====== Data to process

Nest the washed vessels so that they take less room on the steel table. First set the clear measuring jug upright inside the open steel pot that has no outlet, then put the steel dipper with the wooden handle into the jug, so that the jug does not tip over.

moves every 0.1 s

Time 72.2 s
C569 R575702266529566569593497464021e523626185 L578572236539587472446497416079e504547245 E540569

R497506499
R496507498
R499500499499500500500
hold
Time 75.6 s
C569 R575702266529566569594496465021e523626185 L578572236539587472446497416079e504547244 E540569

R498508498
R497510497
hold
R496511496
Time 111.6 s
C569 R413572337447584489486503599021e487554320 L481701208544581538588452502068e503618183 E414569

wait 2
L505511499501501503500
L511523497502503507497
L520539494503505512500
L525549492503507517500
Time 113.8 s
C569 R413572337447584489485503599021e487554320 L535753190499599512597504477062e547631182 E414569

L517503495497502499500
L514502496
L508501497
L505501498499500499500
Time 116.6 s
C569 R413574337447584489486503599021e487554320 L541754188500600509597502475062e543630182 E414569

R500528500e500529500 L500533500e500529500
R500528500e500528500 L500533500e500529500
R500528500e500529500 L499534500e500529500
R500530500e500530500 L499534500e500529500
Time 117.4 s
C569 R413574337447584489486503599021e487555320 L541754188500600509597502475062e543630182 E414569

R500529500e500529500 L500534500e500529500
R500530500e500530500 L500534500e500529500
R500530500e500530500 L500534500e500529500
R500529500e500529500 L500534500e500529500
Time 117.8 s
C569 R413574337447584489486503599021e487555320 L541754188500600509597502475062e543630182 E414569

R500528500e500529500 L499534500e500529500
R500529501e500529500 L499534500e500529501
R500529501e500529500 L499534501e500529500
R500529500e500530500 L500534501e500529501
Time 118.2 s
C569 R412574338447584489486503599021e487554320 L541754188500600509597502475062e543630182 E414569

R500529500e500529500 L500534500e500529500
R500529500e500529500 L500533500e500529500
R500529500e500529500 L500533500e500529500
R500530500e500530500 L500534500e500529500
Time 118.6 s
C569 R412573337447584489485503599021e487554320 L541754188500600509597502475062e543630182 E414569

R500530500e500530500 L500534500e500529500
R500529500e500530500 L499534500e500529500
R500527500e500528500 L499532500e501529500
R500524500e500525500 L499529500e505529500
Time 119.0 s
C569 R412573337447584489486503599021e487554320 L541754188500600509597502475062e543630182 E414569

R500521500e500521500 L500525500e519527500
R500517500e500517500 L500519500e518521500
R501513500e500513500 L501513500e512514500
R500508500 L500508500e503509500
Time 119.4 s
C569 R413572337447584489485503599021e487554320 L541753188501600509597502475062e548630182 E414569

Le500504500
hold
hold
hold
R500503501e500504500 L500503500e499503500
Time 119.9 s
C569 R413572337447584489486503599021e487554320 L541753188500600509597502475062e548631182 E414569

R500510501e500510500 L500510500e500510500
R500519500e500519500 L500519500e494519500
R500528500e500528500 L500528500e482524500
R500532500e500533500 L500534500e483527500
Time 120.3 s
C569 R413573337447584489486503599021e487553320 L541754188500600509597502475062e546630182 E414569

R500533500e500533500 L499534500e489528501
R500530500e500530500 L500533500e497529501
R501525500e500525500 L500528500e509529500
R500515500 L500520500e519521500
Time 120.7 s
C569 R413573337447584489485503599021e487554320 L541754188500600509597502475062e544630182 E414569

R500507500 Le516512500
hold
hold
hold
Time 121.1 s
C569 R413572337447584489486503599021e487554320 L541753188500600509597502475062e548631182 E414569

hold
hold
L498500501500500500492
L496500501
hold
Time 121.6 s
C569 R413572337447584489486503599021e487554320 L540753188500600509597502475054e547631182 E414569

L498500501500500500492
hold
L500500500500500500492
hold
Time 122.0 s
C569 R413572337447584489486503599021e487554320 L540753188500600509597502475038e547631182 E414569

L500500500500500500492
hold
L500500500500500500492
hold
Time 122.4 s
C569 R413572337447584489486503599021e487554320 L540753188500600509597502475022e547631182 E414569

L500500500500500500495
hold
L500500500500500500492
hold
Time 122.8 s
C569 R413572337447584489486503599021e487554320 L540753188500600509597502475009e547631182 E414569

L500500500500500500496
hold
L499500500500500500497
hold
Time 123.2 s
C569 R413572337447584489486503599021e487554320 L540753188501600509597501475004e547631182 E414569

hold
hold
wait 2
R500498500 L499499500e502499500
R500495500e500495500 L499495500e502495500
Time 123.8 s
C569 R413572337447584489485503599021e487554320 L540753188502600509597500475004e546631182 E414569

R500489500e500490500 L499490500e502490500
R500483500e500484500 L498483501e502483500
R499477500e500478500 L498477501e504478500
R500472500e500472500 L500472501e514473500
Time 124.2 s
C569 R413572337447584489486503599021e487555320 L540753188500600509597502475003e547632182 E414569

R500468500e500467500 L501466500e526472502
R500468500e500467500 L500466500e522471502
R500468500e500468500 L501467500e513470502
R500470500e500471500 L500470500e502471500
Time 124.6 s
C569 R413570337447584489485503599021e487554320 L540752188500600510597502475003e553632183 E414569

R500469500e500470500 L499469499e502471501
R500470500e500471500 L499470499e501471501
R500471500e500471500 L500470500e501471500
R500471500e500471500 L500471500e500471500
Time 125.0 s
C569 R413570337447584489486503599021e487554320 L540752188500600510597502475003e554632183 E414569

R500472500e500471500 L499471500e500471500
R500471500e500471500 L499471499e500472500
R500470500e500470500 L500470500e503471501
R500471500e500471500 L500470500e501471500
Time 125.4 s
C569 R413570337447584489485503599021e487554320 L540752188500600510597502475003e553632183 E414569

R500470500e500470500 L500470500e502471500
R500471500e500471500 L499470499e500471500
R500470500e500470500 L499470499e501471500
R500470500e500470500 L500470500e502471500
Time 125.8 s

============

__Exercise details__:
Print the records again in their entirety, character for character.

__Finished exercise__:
Nest the washed vessels so that they take less room on the steel table. First set the clear measuring jug upright inside the open steel pot that has no outlet, then put the steel dipper with the wooden handle into the jug, so that the jug does not tip over.

moves every 0.1 s

Time 72.2 s
C569 R575702266529566569593497464021e523626185 L578572236539587472446497416079e504547245 E540569

R497506499
R496507498
R499500499499500500500
hold
Time 75.6 s
C569 R575702266529566569594496465021e523626185 L578572236539587472446497416079e504547244 E540569

R498508498
R497510497
hold
R496511496
Time 111.6 s
C569 R413572337447584489486503599021e487554320 L481701208544581538588452502068e503618183 E414569

wait 2
L505511499501501503500
L511523497502503507497
L520539494503505512500
L525549492503507517500
Time 113.8 s
C569 R413572337447584489485503599021e487554320 L535753190499599512597504477062e547631182 E414569

L517503495497502499500
L514502496
L508501497
L505501498499500499500
Time 116.6 s
C569 R413574337447584489486503599021e487554320 L541754188500600509597502475062e543630182 E414569

R500528500e500529500 L500533500e500529500
R500528500e500528500 L500533500e500529500
R500528500e500529500 L499534500e500529500
R500530500e500530500 L499534500e500529500
Time 117.4 s
C569 R413574337447584489486503599021e487555320 L541754188500600509597502475062e543630182 E414569

R500529500e500529500 L500534500e500529500
R500530500e500530500 L500534500e500529500
R500530500e500530500 L500534500e500529500
R500529500e500529500 L500534500e500529500
Time 117.8 s
C569 R413574337447584489486503599021e487555320 L541754188500600509597502475062e543630182 E414569

R500528500e500529500 L499534500e500529500
R500529501e500529500 L499534500e500529501
R500529501e500529500 L499534501e500529500
R500529500e500530500 L500534501e500529501
Time 118.2 s
C569 R412574338447584489486503599021e487554320 L541754188500600509597502475062e543630182 E414569

R500529500e500529500 L500534500e500529500
R500529500e500529500 L500533500e500529500
R500529500e500529500 L500533500e500529500
R500530500e500530500 L500534500e500529500
Time 118.6 s
C569 R412573337447584489485503599021e487554320 L541754188500600509597502475062e543630182 E414569

R500530500e500530500 L500534500e500529500
R500529500e500530500 L499534500e500529500
R500527500e500528500 L499532500e501529500
R500524500e500525500 L499529500e505529500
Time 119.0 s
C569 R412573337447584489486503599021e487554320 L541754188500600509597502475062e543630182 E414569

R500521500e500521500 L500525500e519527500
R500517500e500517500 L500519500e518521500
R501513500e500513500 L501513500e512514500
R500508500 L500508500e503509500
Time 119.4 s
C569 R413572337447584489485503599021e487554320 L541753188501600509597502475062e548630182 E414569

Le500504500
hold
hold
hold
R500503501e500504500 L500503500e499503500
Time 119.9 s
C569 R413572337447584489486503599021e487554320 L541753188500600509597502475062e548631182 E414569

R500510501e500510500 L500510500e500510500
R500519500e500519500 L500519500e494519500
R500528500e500528500 L500528500e482524500
R500532500e500533500 L500534500e483527500
Time 120.3 s
C569 R413573337447584489486503599021e487553320 L541754188500600509597502475062e546630182 E414569

R500533500e500533500 L499534500e489528501
R500530500e500530500 L500533500e497529501
R501525500e500525500 L500528500e509529500
R500515500 L500520500e519521500
Time 120.7 s
C569 R413573337447584489485503599021e487554320 L541754188500600509597502475062e544630182 E414569

R500507500 Le516512500
hold
hold
hold
Time 121.1 s
C569 R413572337447584489486503599021e487554320 L541753188500600509597502475062e548631182 E414569

hold
hold
L498500501500500500492
L496500501
hold
Time 121.6 s
C569 R413572337447584489486503599021e487554320 L540753188500600509597502475054e547631182 E414569

L498500501500500500492
hold
L500500500500500500492
hold
Time 122.0 s
C569 R413572337447584489486503599021e487554320 L540753188500600509597502475038e547631182 E414569

L500500500500500500492
hold
L500500500500500500492
hold
Time 122.4 s
C569 R413572337447584489486503599021e487554320 L540753188500600509597502475022e547631182 E414569

L500500500500500500495
hold
L500500500500500500492
hold
Time 122.8 s
C569 R413572337447584489486503599021e487554320 L540753188500600509597502475009e547631182 E414569

L500500500500500500496
hold
L499500500500500500497
hold
Time 123.2 s
C569 R413572337447584489486503599021e487554320 L540753188501600509597501475004e547631182 E414569

hold
hold
wait 2
R500498500 L499499500e502499500
R500495500e500495500 L499495500e502495500
Time 123.8 s
C569 R413572337447584489485503599021e487554320 L540753188502600509597500475004e546631182 E414569

R500489500e500490500 L499490500e502490500
R500483500e500484500 L498483501e502483500
R499477500e500478500 L498477501e504478500
R500472500e500472500 L500472501e514473500
Time 124.2 s
C569 R413572337447584489486503599021e487555320 L540753188500600509597502475003e547632182 E414569

R500468500e500467500 L501466500e526472502
R500468500e500467500 L500466500e522471502
R500468500e500468500 L501467500e513470502
R500470500e500471500 L500470500e502471500
Time 124.6 s
C569 R413570337447584489485503599021e487554320 L540752188500600510597502475003e553632183 E414569

R500469500e500470500 L499469499e502471501
R500470500e500471500 L499470499e501471501
R500471500e500471500 L500470500e501471500
R500471500e500471500 L500471500e500471500
Time 125.0 s
C569 R413570337447584489486503599021e487554320 L540752188500600510597502475003e554632183 E414569

R500472500e500471500 L499471500e500471500
R500471500e500471500 L499471499e500472500
R500470500e500470500 L500470500e503471501
R500471500e500471500 L500470500e501471500
Time 125.4 s
C569 R413570337447584489485503599021e487554320 L540752188500600510597502475003e553632183 E414569

R500470500e500470500 L500470500e502471500
R500471500e500471500 L499470499e500471500
R500470500e500470500 L499470499e501471500
R500470500e500470500 L500470500e502471500
Time 125.8 s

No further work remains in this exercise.